CMS releases proposed MCR Fee Schedule
CMS has released the 2010 Medicare Physician Fee Schedule (MPFS) proposed rule. The proposed rule projects a 21.5 percent cut to the MPFS for 2010 which will take effect unless Congress intervenes to implement legislation with additional funding to avert the cut. The proposed rule will be published July 13 in the Federal Register, but is available now at: http://www.federalregister.gov/OFRUpload/OFRData/2009-15835_PI.pdf.
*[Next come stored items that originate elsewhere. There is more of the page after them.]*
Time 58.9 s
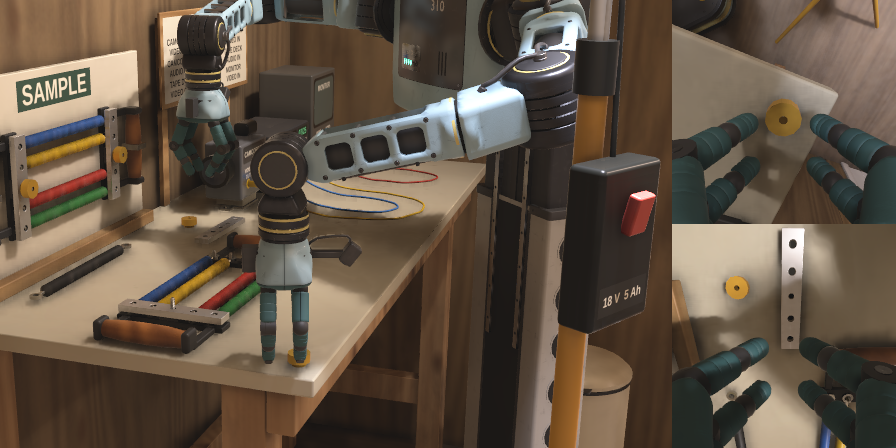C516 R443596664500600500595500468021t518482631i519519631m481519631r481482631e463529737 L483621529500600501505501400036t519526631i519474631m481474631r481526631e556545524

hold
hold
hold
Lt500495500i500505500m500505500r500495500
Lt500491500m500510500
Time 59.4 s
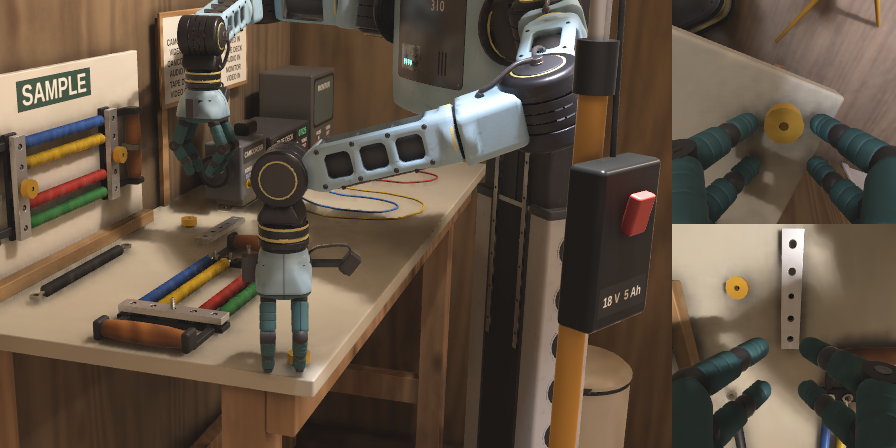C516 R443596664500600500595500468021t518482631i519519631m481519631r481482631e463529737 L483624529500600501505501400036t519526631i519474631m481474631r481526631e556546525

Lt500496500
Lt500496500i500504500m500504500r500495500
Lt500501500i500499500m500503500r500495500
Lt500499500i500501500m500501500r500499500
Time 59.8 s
This significant cut will be somewhat mitigated for Emergency Physicians in the slight boost in the practice expense component of the fee schedule calculation that they received. This has contributed to an increase in the fee schedule for the Evaluation and Management (E&M) codes that are the bulk of emergency physicians’ payments. The new AMA survey to determine the practice expense portion of the Medicare fee schedule better reflects the costs for Emergency Medicine practices. Much of the credit for this improvement is due to hard work by Dr. Jeff Bettinger who worked in conjunction with ACEP and EDPMA to acquire revisions in the practice expense survey criteria as well as improving the process for obtaining and sharing the information with the AMA. Below is a chart that demonstrates some of the wins and losses from the new fee schedule.
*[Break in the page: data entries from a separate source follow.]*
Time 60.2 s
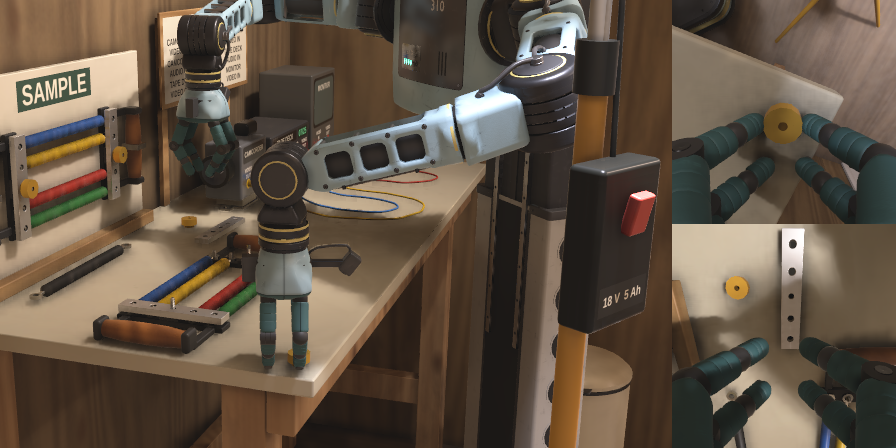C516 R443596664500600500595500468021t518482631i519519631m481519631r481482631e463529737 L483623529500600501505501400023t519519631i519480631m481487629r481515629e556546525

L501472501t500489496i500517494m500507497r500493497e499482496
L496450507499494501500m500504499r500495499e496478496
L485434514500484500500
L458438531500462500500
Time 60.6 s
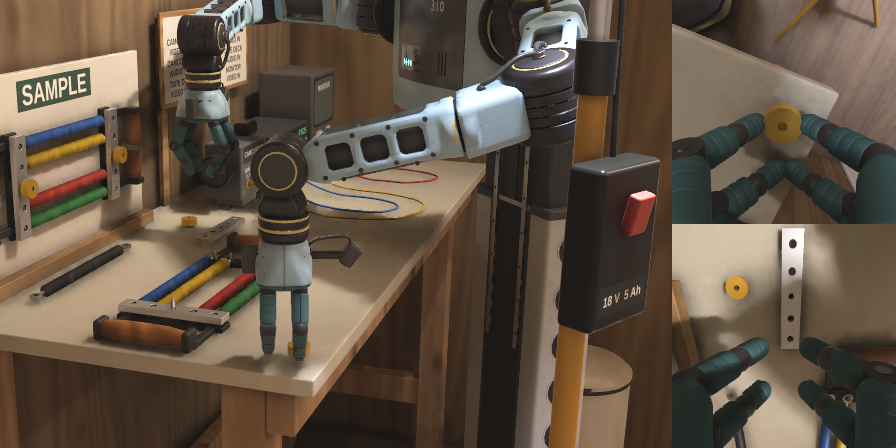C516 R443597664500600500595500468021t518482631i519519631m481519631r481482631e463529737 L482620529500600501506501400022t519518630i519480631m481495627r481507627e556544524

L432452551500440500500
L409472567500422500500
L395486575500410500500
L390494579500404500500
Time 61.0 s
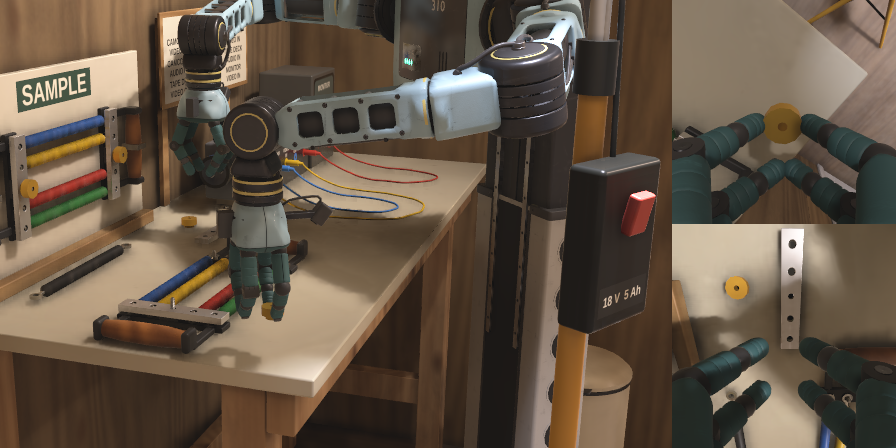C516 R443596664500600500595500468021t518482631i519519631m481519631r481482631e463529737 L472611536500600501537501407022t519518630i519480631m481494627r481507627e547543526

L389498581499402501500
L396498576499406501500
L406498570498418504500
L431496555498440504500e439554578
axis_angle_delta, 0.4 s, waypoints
| Impact of 2010 Proposed Allowed Charges | | Specialty | Work RVU | Expense RVU | Malpractice RVU | Total | | Anesthesiology | 0% | 0% | -2% | 6% | | Cardiac Surgery | -1% | -1% | 3% | -2% | | Cardiology | 0% | -10% | -1% | -11% | | Critical Care | 0% | 3% | 1% | 3% | | Dermatology | 0% | 2% | 0% | 3% | | Emergency Medicine | 0% | 2% | 0% | 2% | | Family Practice | 2% | 5% | 1% | 8% | | General Surgery | -1% | 4% | 1% | 4% | | Geriatrics | 1% | 6% | 1% | 8% | Using the 21.5% decrease and adjusting for the increase of 2% in the ED E&M Codes, the net result would be an approximate overall 19.5% decrease for emergency medicine. This estimate is verified by Table 40 of the proposed rule that lists several of the ED codes:
| TABLE 40: Impact of Proposed Rule and Estimated Physician Update on 2010 Payment for Selected (Emergency Department) Procedures | | CPT1/Descript | 2009 Fee | 2010 Proposed Fee | Percentage Change | | 99283 Emergency dept visit | $61.31 | $49.84 | -19% | | 99284 Emergency dept visit | $114.33 | $92.89 | -19% | | 99291 Critical care, first hour | $212.07 | $173.89 | -18% | | 99292 Critical care, additional 30 min | $106.40 | $86.94 | -18% | Unless Congress acts to renew the 1.0 floor on the Geographical Practice Cost Indices (GPCI), areas like San Antonio, TX located in a designated “rural” area (rest of Texas) could have an additional decrease based on the Cost Index. Prior to the floor being implemented, the GPCI for area 99 (rest of TX) was 0.87.
The proposed rule has a 60-day comment period that will close on August 31. Groups like the AMA, EDPMA, ACEP and other specialty societies will coordinate comments to the proposed rule. It will take time to review the contents of the complex regulation.
There are proposals associated with health care reform that purport to fix the SGR (Sustainable Growth Rate) formula methodology by which the Medicare payments are established. While it might be advisable to watch over the next few weeks to ascertain if the physician Medicare fee schedule will be revised by Congress, it will be important to remain involved in structuring appropriate responses to the proposed rule. If Congress does not act promptly to fix the fee schedule, it will be essential that everyone be engaged in the full court press of calls, emails and Congressional visits to help prevent this pending disaster.